Растрёпанные, тяжело дыша, парни сидели перед Харлампием, улыбались.
– Послушайте, где вы всякой чепухи нахватались, оболтусы? – участливо спросил Харлампий. – Пы-ы-ыли в вас… А теперь серьёзно. То, что я рацию арестовал, это, сознаю, через край хватил. Вот схожу к рабочим, поговорю, тогда и решим ладом, что предпринять. Вам, Сергей Иванович, тоже не худо бы поприсутствовать как заместителю.
Сергей колыхнул плечом, дескать, надо так надо, и по ступенькам, вырезанным в снегу, затопал вверх из палатки за начальником.
В палатке у канавщиков светлее – снят суконный утеплитель. На верёвке, провисшей над железной печью, сушится одежда, гудит труба, жарко, накурено. Перед открытой дверцей сидит парень в синей майке, курит. От жары у него вспотела голова и черные косички волос прилипли ко лбу. Рядом стоит Васька и с озабоченным видом запаривает густой чай в задымлённой литровой кружке. Николай сидит в углу палатки, читает толстенный роман под заглавием «Море в ладонях»:
– «…и она горячо и пылко прижалась к его мужественной груди, и смех их журчал, как ручейки в скалах, а море шептало: люблю, люблю…»
Васька глядит в кружку – не уплыл бы чифир – и каждое предложение сопровождает одной и той же фразой:
– Во дают чуваки!
– Не встревай, люди слушают, – урезонивает его парень с забинтованными глазами. Парень этот прихватил горную болезнь – слепоту – и не может глядеть на снег.
В противоположном углу палатки идёт весёлая игра в карты. Играют в подкидного. Все так увлечены, что не заметили вошедших. Харлампий поздоровался, направился к игрокам.
– Ну, кому везёт? – спросил он, взглянув на карты. – Кто в дураках?
– А все дураки, товарищ начальник. Присаживайтесь, – пригласил бородатый Хохлов, тасуя только что начатую глянцевую колоду. Хохлов – бригадир. У него черная кудлатая голова цыгана и светлые, удлинённо-диковатые глаза.
– Спасибо, я в азартные игры не люблю, – отказался Харлампий. Он побулькал сапогами в журчащей по полу талой воде, пристыдил: – Что ж вы, товарищи дорогие, и ты, бригадир, для себя постараться не хотите? Окопали бы палатку водоотводной канавкой – и порядок. Мы свою окопали, и теперь терпимо, не такое болото.
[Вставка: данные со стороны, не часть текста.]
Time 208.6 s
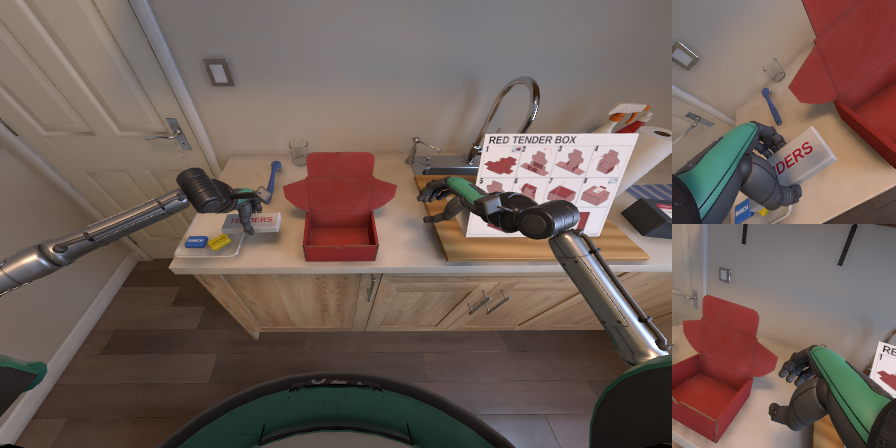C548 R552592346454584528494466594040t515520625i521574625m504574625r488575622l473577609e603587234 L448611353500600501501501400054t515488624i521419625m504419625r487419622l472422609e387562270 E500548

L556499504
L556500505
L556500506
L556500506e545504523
Слушая начальника, Хохлов с треском гнул колоду, молчал, насмешливо кривя губы.
– А нам тут не век жить, – просипел от печки Васька-Чифирист. – Вам – другое дело. Если разобраться – специальность заставляет, потому окапывайтесь.
– И оклад большой и хороший, – поддержал парень в синей майке. – А мы нынче здесь, завтра посмотрим.
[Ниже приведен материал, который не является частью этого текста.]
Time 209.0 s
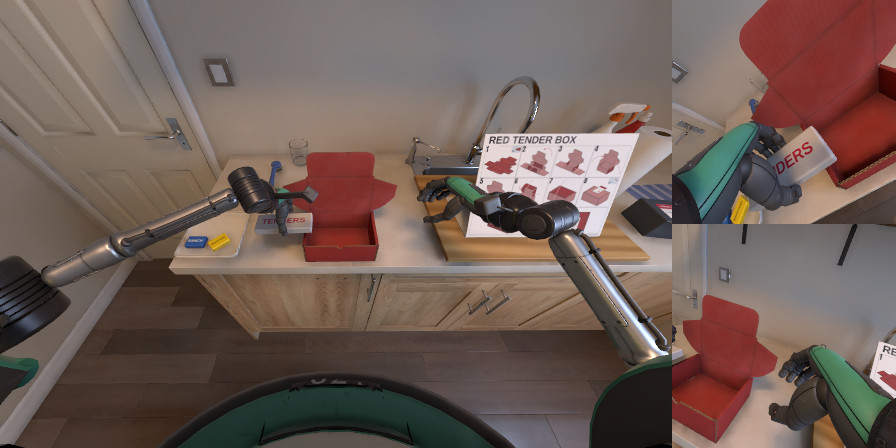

– Ждёте, чтоб дядя вам окопал? – Харлампий потряс рукой. – В любой обстановке надо устраиваться по-людски. Вон сколько вас, гавриков. Вышли разом – и все дела. А то хлев!
Фуркнули карты из рук Хохлова и веером шлёпнулись на спальный мешок.
– По пустякам вы ругать умеете, – растягивая слова, заговорил он. – Давайте о серьёзном поговорим.
– Давайте, – закуривая, кивнул Харлампий. – Мы для того и пришли.
Хохлов гладил бороду, будто доил её.
– Работать когда-нибудь начнём или нет?